Quite a gap in the update pacing. Almost a whole month without any new development fruit to harvest into pithy blog posts framing these efforts as anecdotes that tell a more interesting story than the bare recounting of what is different about the codebase since the last blog post date. Nor incredibly personal reviews of old paperbacks from my father’s library or modern films. The whole development staff here at the website were devoted to getting certified for some cloud products from Microsoft. These certifying efforts will pay off when the robot wars start and this house has sworn fealty to the Azure crest as their liege lord. That’s not likely to happen right away, so let us get to more short term stuff to blog about.

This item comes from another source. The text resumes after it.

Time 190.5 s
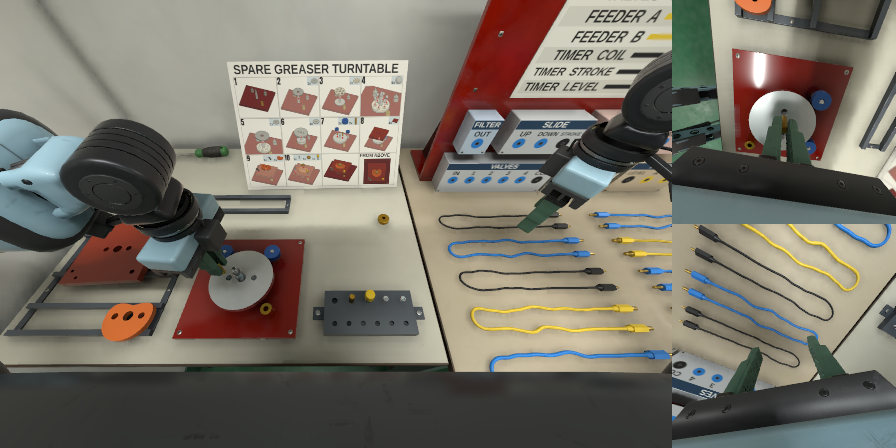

The ongoing refactoring work has had some pioneering use of data architecture, class methods, and decorators. By data architecture, I mean there is a concerted effort to diagram the data i/o for storing ‘dimensions’ that come from my big ‘fact’ tables that get appended daily. My dimensional tables that I call ‘catalogs’ are getting one more metadata column so I can keep track of changes in the data. I have hit my first rate limit wall from the Spotify API when I kept asking to make 970 API calls in each function of mine to update my dim table. Luckily I stashed a CSV this morning. Coupling that with the class method + decorators, I think I can make some scaffolding or failsafe functions that are very re-usable. I’ve had them before but they were functions that are usually forgotten after they were used for one particular purpose or error correction.

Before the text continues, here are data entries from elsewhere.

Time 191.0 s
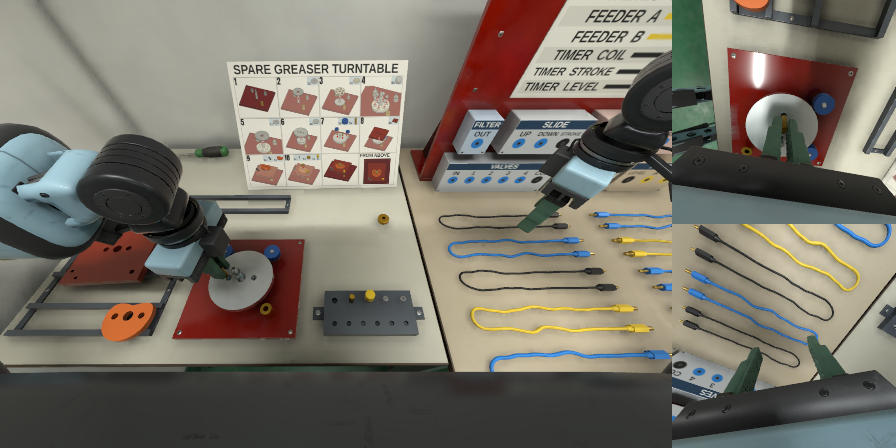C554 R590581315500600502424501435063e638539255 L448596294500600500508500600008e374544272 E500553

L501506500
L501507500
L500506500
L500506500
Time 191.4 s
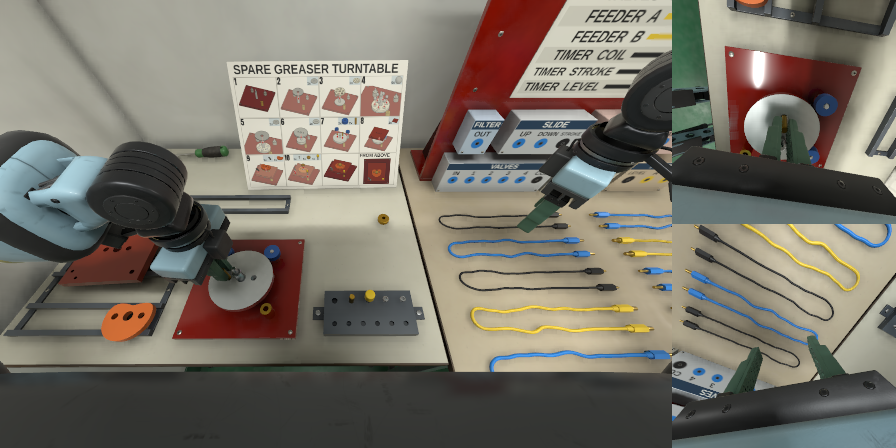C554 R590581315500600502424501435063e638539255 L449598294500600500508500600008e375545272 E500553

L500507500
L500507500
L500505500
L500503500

Along with that, the track catalog has the backend built and some rought templates are already up and running on the dev version. That’s a rapid development pipeline!

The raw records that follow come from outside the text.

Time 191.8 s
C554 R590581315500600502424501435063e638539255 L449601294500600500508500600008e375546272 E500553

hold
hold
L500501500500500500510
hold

The review for today is a video game. An exhibitionary review. A preview, if you will. The word preview is a bit superficial considering I have put in over 48 hours of total play time on Satisfactory. I have seen the furthest depths of effort this game could require, so 48 hours is actually about the time it takes to break-in almost every facet of the game and what is left is mastering. In this game’s case, mastery would be maximizing the efficiency of manufacturing products. That concept does not sound like it would normally make me untearable from my PC, but that has not been the case.

What separates this game from Factorio, another notable entry in the ‘automation of production’ as video game genre, is the first person perspective. That actually turned me off at first glance. I had the suspicion that foraging and survival would be more a consideration in the gameplay rather than factory planning. Satisfactory does offer some refreshing FPS aspects here and there. The heart and soul of the game is organizing moving parts to pump out increasingly complex items. Moving around the factory as a first-person jumping shooting video game character becomes its own mini-game. Assembling tractors, jetpacks, and Futurama style people moving tubes come into play.

The game is in ‘early access’, something else about this game that put me off for years despite hearing an accolade from a friend. Eventually I am told the ‘final’ release will have a story driven mode and a fully fleshed tutorial. At the moment the game is a very big sandbox with not that much internal documentation. I try to limit my exposure to what is the most popular way of handling the obstacles the game can provide. The one tidbit I am glad I learned is the difference between manifolds and load balancers.